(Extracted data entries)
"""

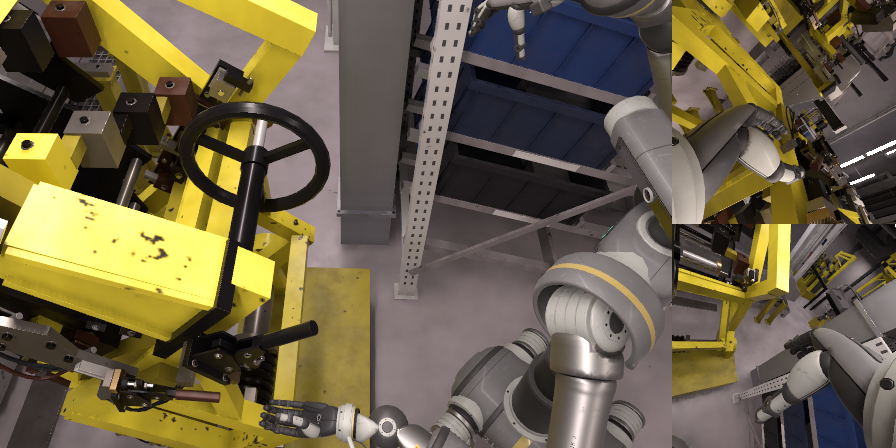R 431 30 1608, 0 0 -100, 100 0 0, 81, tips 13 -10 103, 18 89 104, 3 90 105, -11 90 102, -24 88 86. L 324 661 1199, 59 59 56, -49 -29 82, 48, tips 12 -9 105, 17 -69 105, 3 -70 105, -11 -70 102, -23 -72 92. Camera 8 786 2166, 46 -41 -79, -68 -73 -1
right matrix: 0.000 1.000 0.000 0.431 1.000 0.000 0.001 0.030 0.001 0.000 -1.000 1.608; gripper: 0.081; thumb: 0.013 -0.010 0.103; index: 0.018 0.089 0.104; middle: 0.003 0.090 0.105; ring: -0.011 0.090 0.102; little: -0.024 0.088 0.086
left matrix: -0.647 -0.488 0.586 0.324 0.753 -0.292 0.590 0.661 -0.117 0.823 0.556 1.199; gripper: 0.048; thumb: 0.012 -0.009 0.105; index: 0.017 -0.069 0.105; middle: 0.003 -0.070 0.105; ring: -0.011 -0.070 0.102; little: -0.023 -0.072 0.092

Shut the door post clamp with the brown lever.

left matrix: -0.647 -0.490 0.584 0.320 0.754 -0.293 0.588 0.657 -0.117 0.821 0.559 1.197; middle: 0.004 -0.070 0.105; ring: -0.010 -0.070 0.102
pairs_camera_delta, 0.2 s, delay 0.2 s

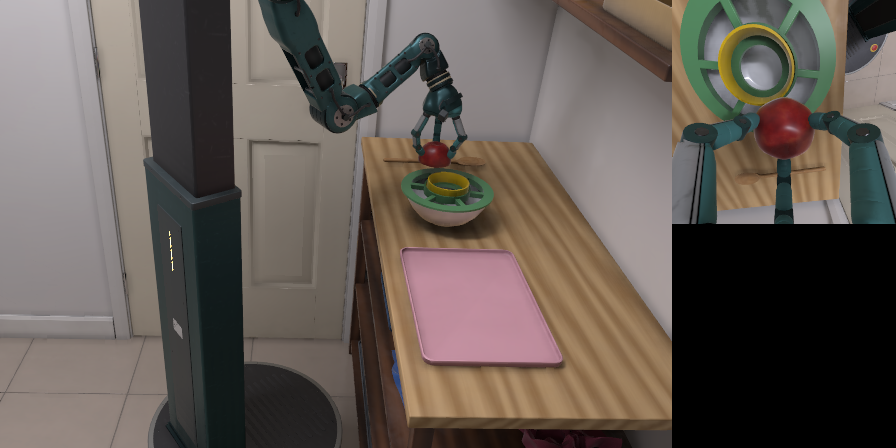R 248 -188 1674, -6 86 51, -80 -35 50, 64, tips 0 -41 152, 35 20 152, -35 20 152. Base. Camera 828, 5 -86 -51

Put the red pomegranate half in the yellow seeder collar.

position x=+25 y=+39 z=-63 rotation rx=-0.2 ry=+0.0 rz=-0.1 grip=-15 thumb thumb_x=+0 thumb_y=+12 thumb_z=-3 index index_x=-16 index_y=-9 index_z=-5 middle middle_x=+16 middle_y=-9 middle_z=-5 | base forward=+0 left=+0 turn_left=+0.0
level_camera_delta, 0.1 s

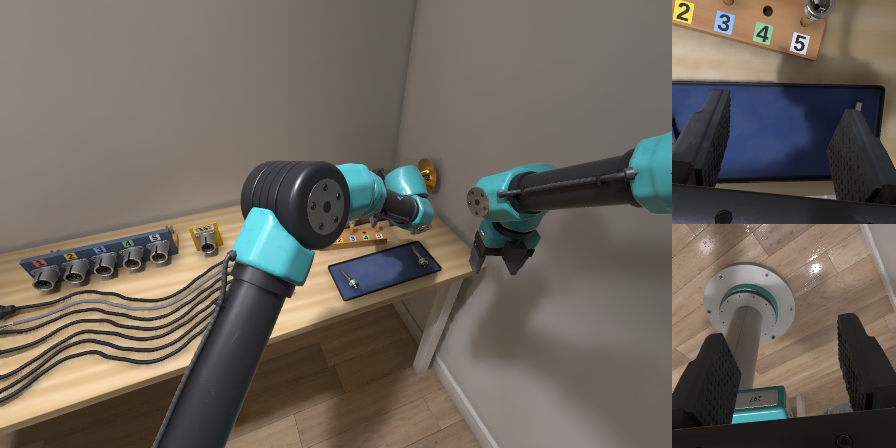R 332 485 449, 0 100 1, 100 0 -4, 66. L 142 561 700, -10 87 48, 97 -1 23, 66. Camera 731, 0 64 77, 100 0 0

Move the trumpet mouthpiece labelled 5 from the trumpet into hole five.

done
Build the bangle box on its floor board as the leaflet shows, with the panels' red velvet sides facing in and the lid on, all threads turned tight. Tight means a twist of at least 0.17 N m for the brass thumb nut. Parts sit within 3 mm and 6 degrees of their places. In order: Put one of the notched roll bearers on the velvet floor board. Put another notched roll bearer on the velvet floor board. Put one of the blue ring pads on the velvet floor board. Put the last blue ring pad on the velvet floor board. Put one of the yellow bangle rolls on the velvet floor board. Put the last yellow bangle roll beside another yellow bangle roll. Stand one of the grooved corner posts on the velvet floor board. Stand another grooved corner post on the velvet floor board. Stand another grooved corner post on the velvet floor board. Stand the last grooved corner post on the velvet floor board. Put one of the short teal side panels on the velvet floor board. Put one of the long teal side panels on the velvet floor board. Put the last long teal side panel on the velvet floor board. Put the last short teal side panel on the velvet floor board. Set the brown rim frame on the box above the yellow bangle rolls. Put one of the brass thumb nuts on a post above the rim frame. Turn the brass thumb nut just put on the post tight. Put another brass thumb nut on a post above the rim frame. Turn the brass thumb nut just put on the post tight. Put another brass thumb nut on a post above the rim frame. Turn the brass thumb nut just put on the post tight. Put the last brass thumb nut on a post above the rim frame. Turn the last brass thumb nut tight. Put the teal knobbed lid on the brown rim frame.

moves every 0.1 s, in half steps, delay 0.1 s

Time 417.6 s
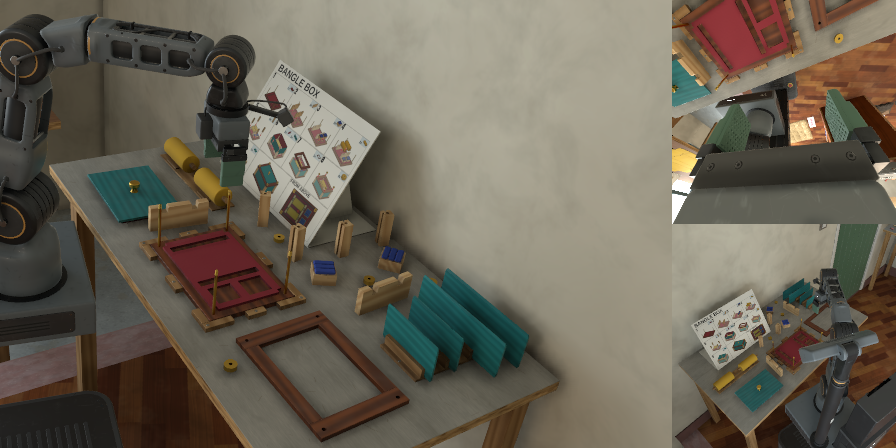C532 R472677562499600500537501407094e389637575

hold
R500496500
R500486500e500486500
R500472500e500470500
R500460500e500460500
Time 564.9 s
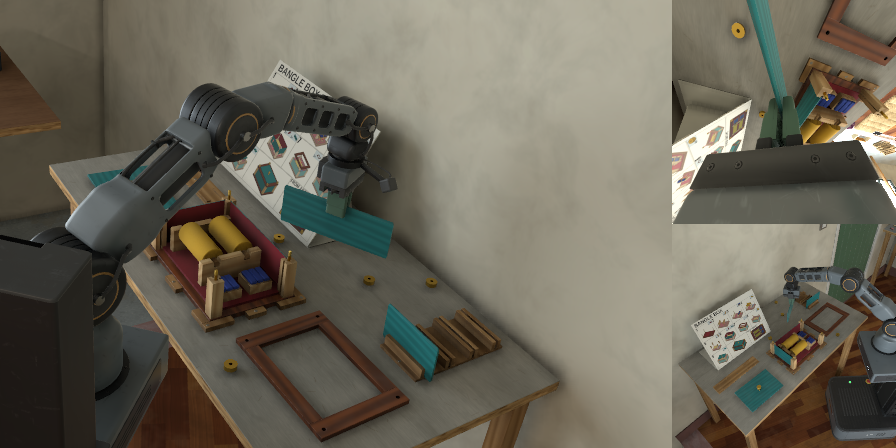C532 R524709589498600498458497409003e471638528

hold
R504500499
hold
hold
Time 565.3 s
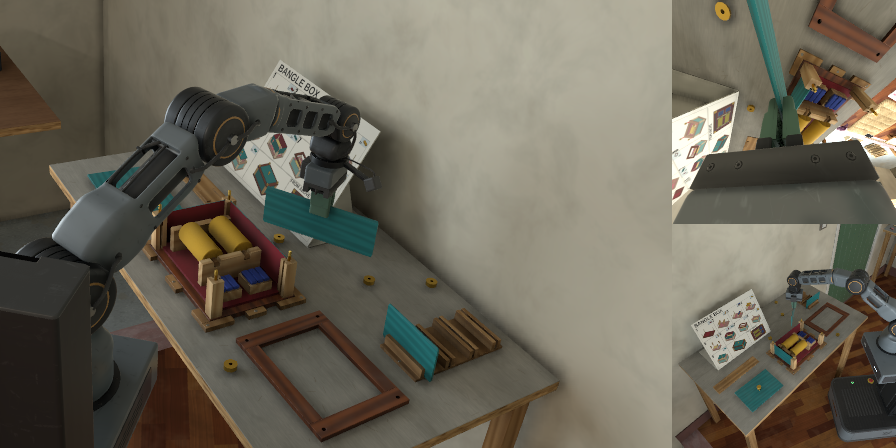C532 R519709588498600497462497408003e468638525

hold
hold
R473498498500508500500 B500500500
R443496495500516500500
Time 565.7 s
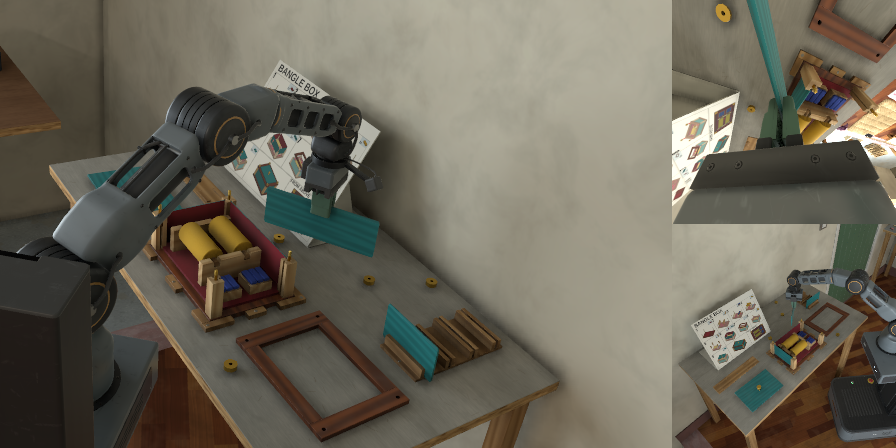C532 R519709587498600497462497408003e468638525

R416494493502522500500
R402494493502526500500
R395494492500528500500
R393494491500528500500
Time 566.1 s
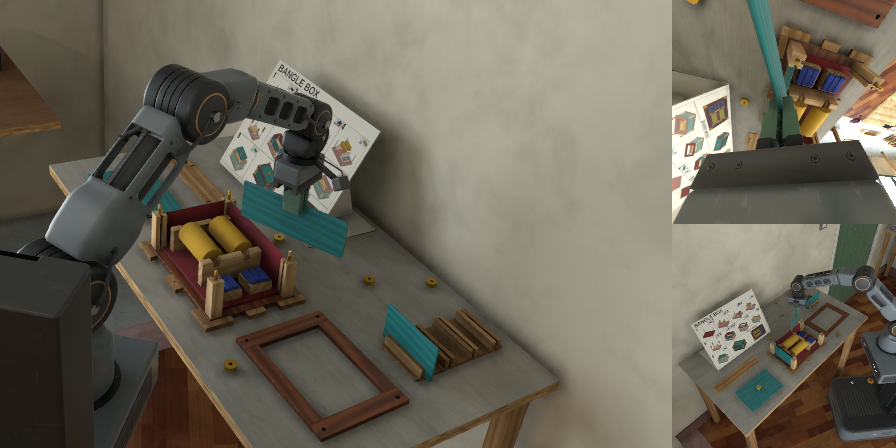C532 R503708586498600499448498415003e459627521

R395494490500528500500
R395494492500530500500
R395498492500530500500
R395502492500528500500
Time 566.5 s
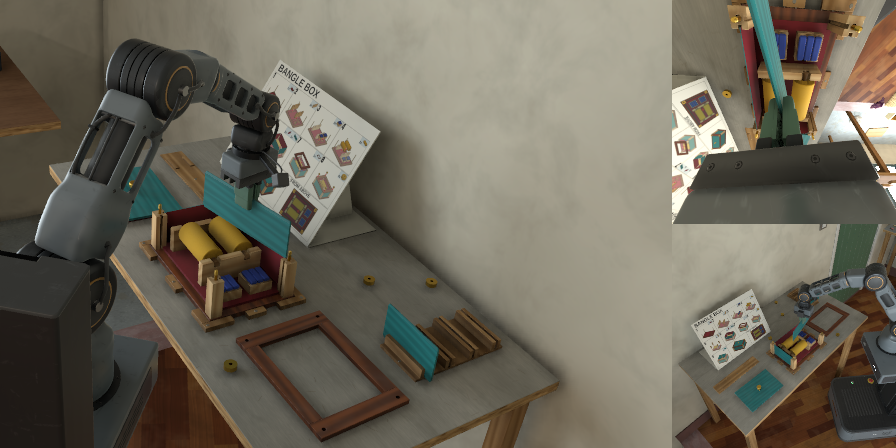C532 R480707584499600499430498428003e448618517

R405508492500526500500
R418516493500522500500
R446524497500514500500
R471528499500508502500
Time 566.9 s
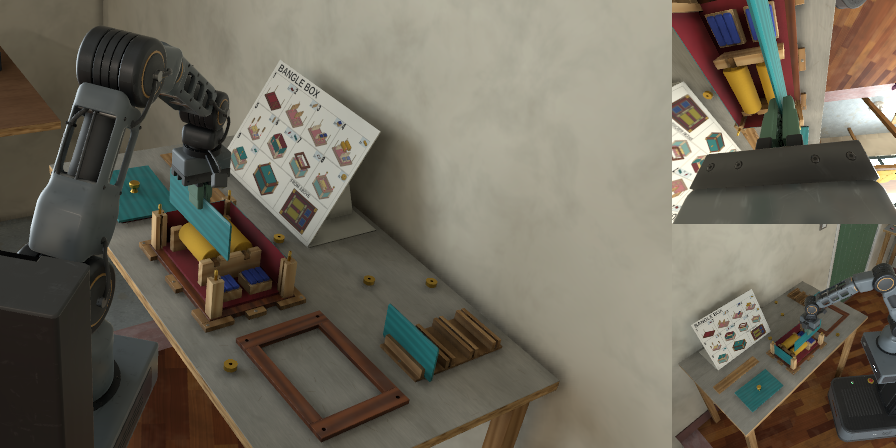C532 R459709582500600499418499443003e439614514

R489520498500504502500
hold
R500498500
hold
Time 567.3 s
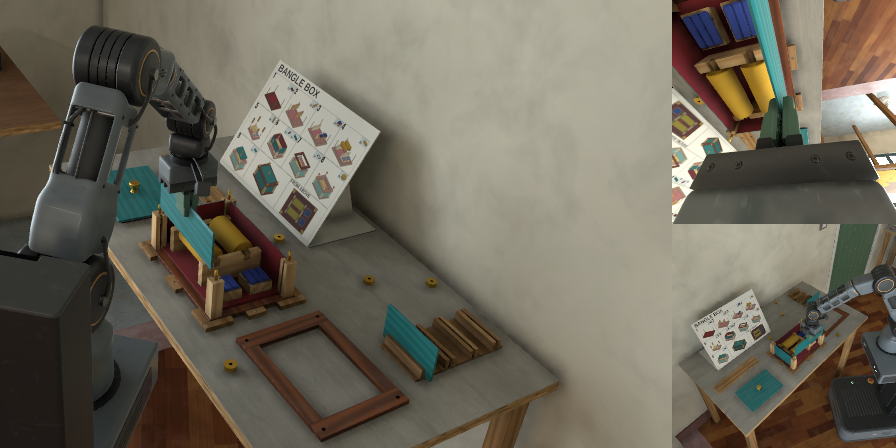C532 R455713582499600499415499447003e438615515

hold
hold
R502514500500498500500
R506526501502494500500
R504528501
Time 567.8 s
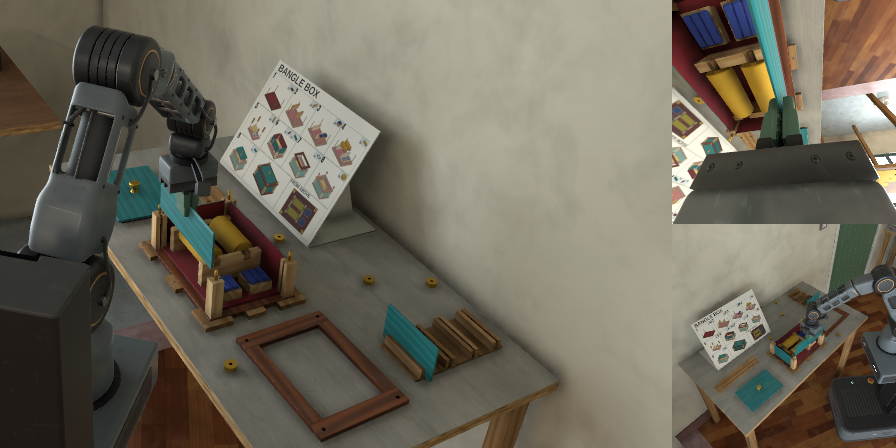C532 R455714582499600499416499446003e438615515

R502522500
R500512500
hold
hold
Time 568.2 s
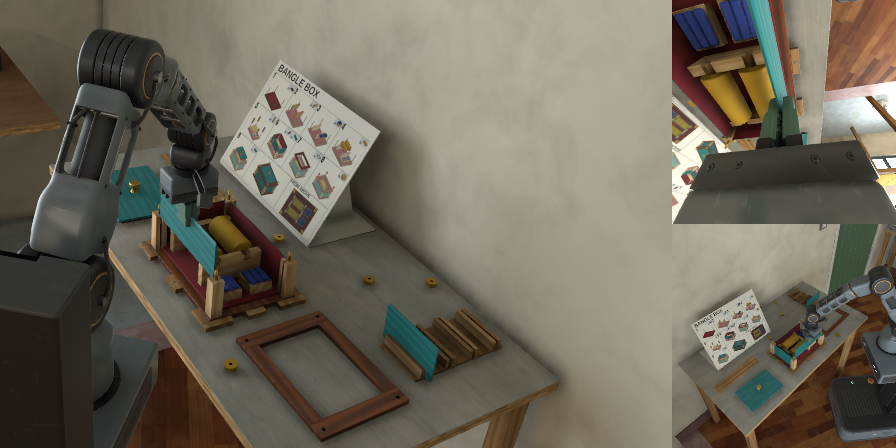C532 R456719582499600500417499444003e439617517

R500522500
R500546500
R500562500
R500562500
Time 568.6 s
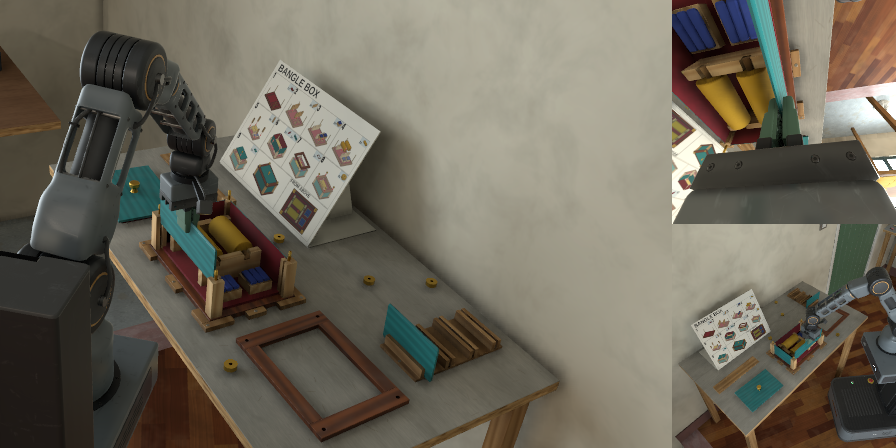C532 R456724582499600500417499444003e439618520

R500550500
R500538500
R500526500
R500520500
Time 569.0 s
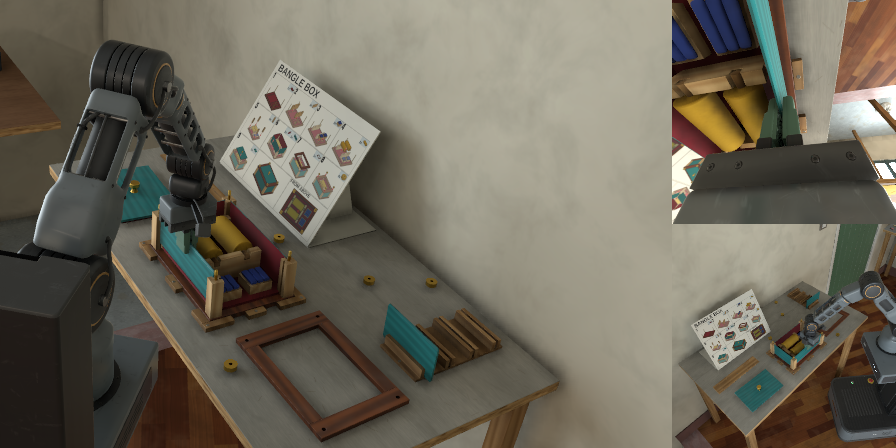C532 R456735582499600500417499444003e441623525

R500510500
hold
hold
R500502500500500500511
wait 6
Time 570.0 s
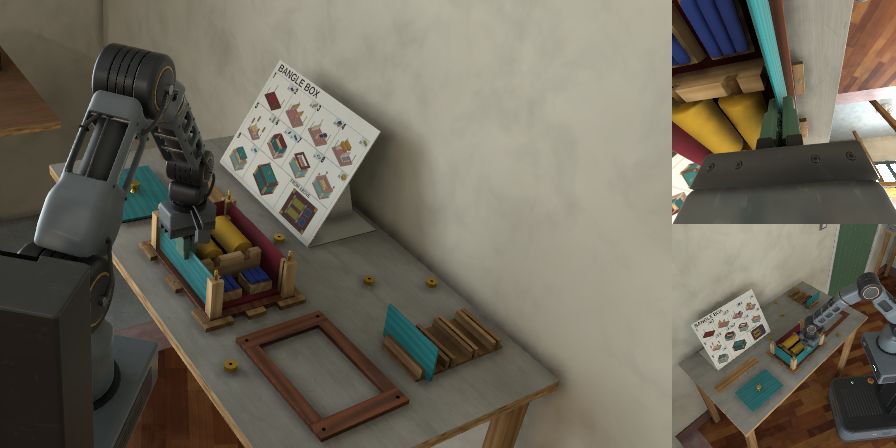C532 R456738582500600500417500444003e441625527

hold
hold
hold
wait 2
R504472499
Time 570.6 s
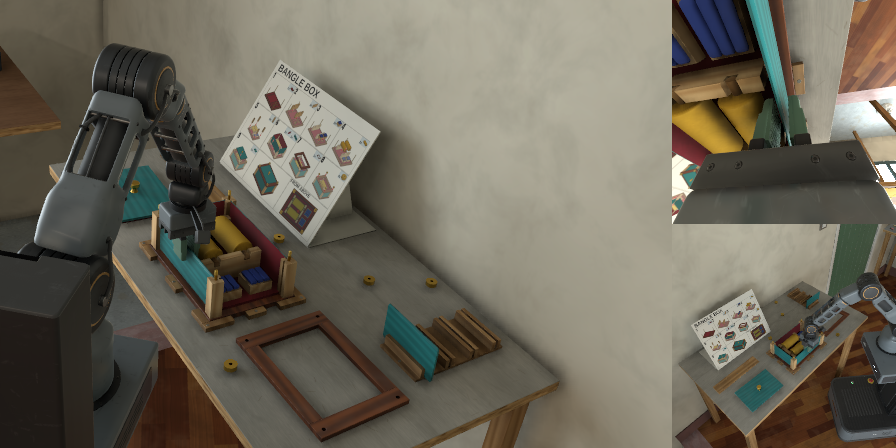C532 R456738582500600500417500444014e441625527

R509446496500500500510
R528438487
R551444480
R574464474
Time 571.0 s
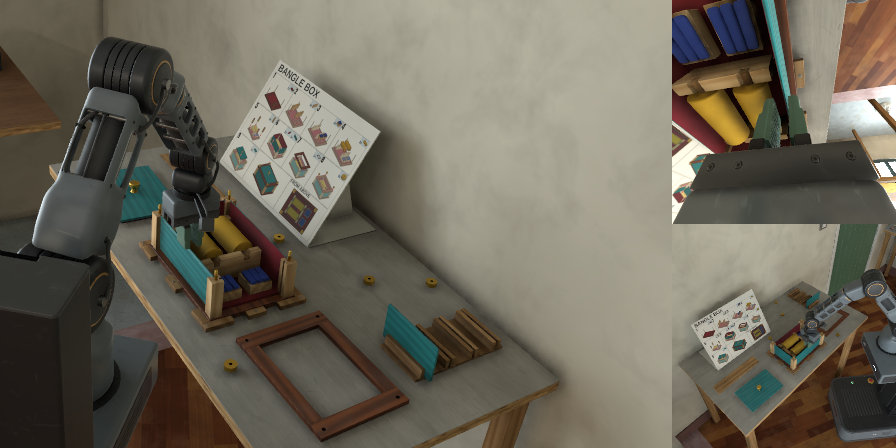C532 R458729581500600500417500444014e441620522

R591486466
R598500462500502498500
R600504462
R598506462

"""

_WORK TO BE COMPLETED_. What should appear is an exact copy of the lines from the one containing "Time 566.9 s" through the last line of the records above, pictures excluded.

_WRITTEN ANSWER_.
Time 566.9 s
C532 R459709582500600499418499443003e439614514

R489520498500504502500
hold
R500498500
hold
Time 567.3 s
C532 R455713582499600499415499447003e438615515

hold
hold
R502514500500498500500
R506526501502494500500
R504528501
Time 567.8 s
C532 R455714582499600499416499446003e438615515

R502522500
R500512500
hold
hold
Time 568.2 s
C532 R456719582499600500417499444003e439617517

R500522500
R500546500
R500562500
R500562500
Time 568.6 s
C532 R456724582499600500417499444003e439618520

R500550500
R500538500
R500526500
R500520500
Time 569.0 s
C532 R456735582499600500417499444003e441623525

R500510500
hold
hold
R500502500500500500511
wait 6
Time 570.0 s
C532 R456738582500600500417500444003e441625527

hold
hold
hold
wait 2
R504472499
Time 570.6 s
C532 R456738582500600500417500444014e441625527

R509446496500500500510
R528438487
R551444480
R574464474
Time 571.0 s
C532 R458729581500600500417500444014e441620522

R591486466
R598500462500502498500
R600504462
R598506462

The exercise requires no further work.